É verdade que também se faz perú no Chile para a noite de Consoada. «Mas ninguém lhe toca», diz Camilo Jaña, 35 anos. «Importámos a tradição dos Estados Unidos, mas ninguém consegue comer um prato quente de Inverno nos dias de calor.» Então as famílias desdobram-se a cozinhar o mais fresco que existe: peixe e marisco. Podem cozinhá-los em empanadas ou tortillas, mas «não há nada melhor do que servi-los crus.» E então fazem-se tártaros de atum ou salmão, ceviches de garoupa ou camarão, com as proteínas marinadas em lima. E é isso que vai para a mesa na noite da Consoada chilena. Mas também se acendem brasas, e assa-se carne no churrasco.
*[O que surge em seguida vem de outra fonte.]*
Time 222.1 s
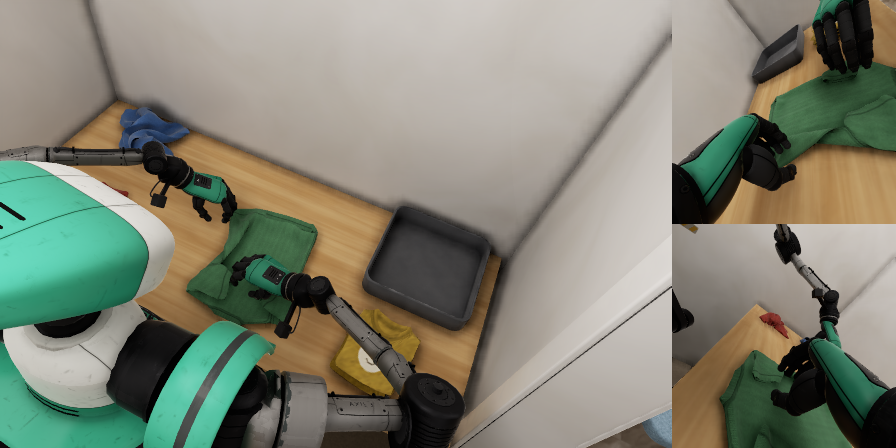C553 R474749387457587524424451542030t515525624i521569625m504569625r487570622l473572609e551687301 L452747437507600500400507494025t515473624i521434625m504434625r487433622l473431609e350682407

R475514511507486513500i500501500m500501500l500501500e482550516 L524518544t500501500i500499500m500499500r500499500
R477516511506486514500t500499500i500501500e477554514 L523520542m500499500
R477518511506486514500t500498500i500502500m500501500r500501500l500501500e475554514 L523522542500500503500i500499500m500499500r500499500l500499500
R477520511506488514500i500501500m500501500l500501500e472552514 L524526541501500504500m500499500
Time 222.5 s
Camilo está em Portugal há dez anos, é ele o chef executivo de um grupo de restaurantes do Porto que tem o Cafeína à cabeça, mas também os restaurantes Terra, Casa Vasco e Portarossa. Gosta da cidade porque ela lhe lembra Valparaíso, o refúgio dos poetas e pescadores nos arredores de Santiago. E permite-se às misturas – um terço de comida portuguesa, outro de influência chilena, e depois comida do resto do mundo. «Ainda me faz impressão esta coisa de passar o Natal dentro de casa.» O culto da rua é a sua memória da época. «O Natal está para nós como o São João para o Porto.»

O ano passado provou o bacalhau, mas este ano quer ser ele a cozinhar: vai fazer uma garoupa no forno e um ceviche, claro. Mas o que o deixa mesmo feliz é o merengue de vinho tinto, tradição do país para usar na Consoada com leite creme. É a gulodice toda desses dias, o sonho dos miúdos e o deleite dos crescidos. Se lhe faltar em casa, não será Natal.
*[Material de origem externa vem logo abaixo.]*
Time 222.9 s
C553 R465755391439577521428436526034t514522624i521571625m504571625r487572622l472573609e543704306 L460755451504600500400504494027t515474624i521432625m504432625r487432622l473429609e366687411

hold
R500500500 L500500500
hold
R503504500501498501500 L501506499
As memórias da quadra não são todas felizes, houve os dias depois do pai morrer em que preferia ficar com os amigos a rumar a casa da mãe nas montanhas. Lembra-se de umas férias natalícias no deserto do Atacama, em que o calor era tanto que mal conseguia comer. «Fizemos um churrasco, era cabrito. E é exatamente o mesmo que vou fazer aqui, este ano, para o almoço de dia 25.»